Bueno, pensó Rumata, no pensemos más en ello. Sobre todo por la mañana. ¡Al infierno con Don Tameo! El alma se me ha ido colmando de amargura, y estoy tan solo que no sé dónde verterla. Sí, solo. Éramos fuertes, poseíamos seguridad, pero ¿llegamos a pensar acaso en que aquí íbamos a encontrar esta soledad? Y nadie lo cree. Amigo Antón, ¿qué es lo que te ocurre? Al oeste, a tres horas de vuelo, tienes a Alexandr Vasílievich, un hombre bueno e inteligente, y al oeste está Pashka, tu compañero de escuela durante siete años, tu fiel y alegre amigo. Lo que ocurre es que estás amargado, Toshka. Es una lástima, por supuesto: te creíamos fuerte; pero ¿a quién no le ocurre? El trabajo es infernal, lo comprendemos. Regresa a la Tierra, descansa, ocúpate de la teoría y más tarde veremos…

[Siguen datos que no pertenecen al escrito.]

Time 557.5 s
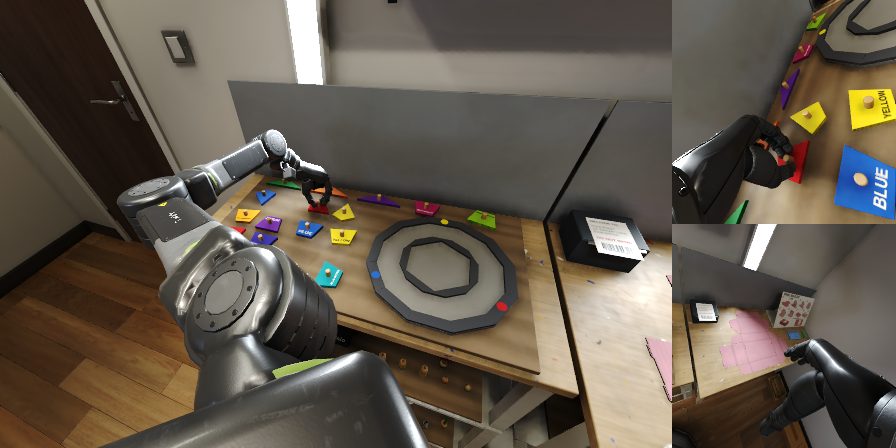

Y hablando de ello, Alexandr Vasílievich es un dogmático cien por cien. Como la teoría básica no prevé a los Grises («Amigo mío, en los quince años que llevo aquí no he notado tales divergencias con la teoría»), eso quiere decir que las Hordas Grises son fruto de mi imaginación. Y eso quiere decir que mis nervios empiezan a flaquear, estoy sometido a una excesiva tensión, debo retirarme a descansar. «Bien, de acuerdo, prometo que iré personalmente a ver lo que ocurre y daré mi opinión. Pero mientras tanto, Don Rumata, os ruego que no cometáis ningún exceso». Y Pashka, mi amigo de la infancia, adoptó un tono erudito, de especialista, de pozo de sabiduría, y empezó a divagar sobre la historia de los dos planetas, y demostró fácilmente que el Movimiento Gris no era más que una simple y previsible forma de oposición de la burguesía contra los barones. «Sí, dentro de unos días te haré una visita, y veremos lo que ocurre. Estoy hondamente preocupado por la suerte de Budaj». Muchas gracias. Y no te preocupes: me ocuparé personalmente de Budaj, ya que al parecer no sirvo para otra cosa.

El muy erudito doctor Budaj, nativo de Irukán, era un gran médico al que el duque de Irukán estuvo a punto de concederle un título nobiliario, antes de cambiar de opinión y encerrarlo en una mazmorra. Budaj era el mejor toxicólogo del Imperio, el autor de un tratado famosísimo: De las hierbas y algunas gramíneas que de forma misteriosa pueden producir aflicción, alegría o tranquilidad, así como de la saliva y los jugos de los reptiles, de las arañas y del jabalí pelado, que tienen las mismas y otras muchas propiedades. Indudablemente, Budaj era un auténtico intelectual, un humanista convencido y una persona desinteresada. Todos sus bienes se reducían a un saco lleno de libros. ¿Quién podía necesitar del doctor Budaj en aquel país oscuro, ignorante y encallado en el sangriento tremedal de las conspiraciones y la codicia?

Supongamos que estás vivo y te encuentras en Arkanar. No podemos excluir el que te hayan apresado los salteadores bárbaros que bajan de las estribaciones de la Cordillera Roja del Norte. Por si fuera así, Don Kondor piensa ponerse en contacto con nuestro amigo Shushtu-letidovodus, especialista en la historia de las civilizaciones primitivas, que ahora trabaja seriamente como hechicero epiléptico con el cabecilla de estos bárbaros, que ostenta un nombre con cuarenta y cinco sílabas. Si realmente estás en Arkanar, en primer lugar puedes haber caído en manos de la gente de Vaga Kolesó, aunque no como presa principal, sino secundaria, ya que a ellos les interesará más tu ilustre acompañante. Pero sea como sea no te matarán: Vaga Kolesó es demasiado tacaño como para eso.